Answer: Something in the tone of your letter tells me that you are not at all interested in the many fine varieties of Chinese beef jerky available in the Southland, much less the sweet stuff that Vietnamese menus sometime call du du. Your loss, really — a good Chinese jerky may taste as if it has been marinating in Hawaiian Punch for a while, but the slow, sneaky heat of the best varieties is something worth experiencing at least once. It’s Shaolin beef jerky, I’m telling you.

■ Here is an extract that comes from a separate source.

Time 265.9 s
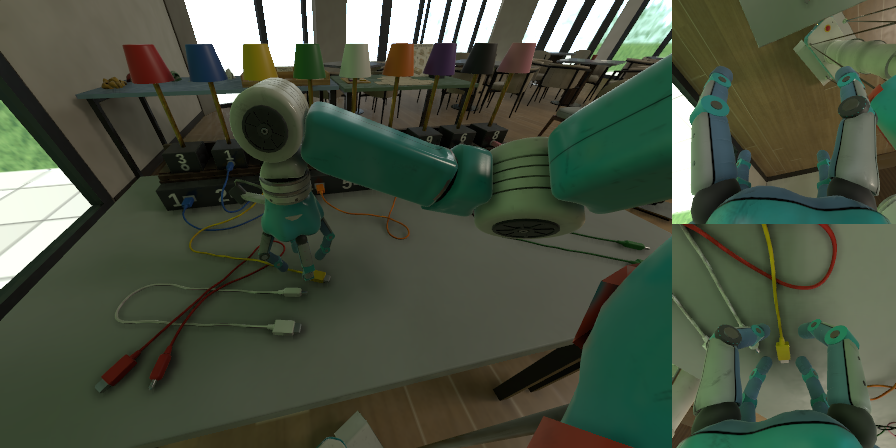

Anyway, you should probably hop in the car this instant and head over to A&Z’s Nut Wagon in Boyle Heights, which manufactures a spicy beef jerky that is really something else, crumbly rather than tough in texture, and glazed with a blast-furnace sort of black-pepper heat. The jerky explodes into powdery crumbs under your teeth, which is interesting, and it has an aftertaste that lasts half the afternoon. Good jerky. And if you hit A&Z’s on the right day, you might also find discs of homemade cajeta, smooth, nut-spiked boiled-milk caramels good enough to give New Orleans’ most famous praline makers pause. 816. S. Lorena St., (323) 267-1695.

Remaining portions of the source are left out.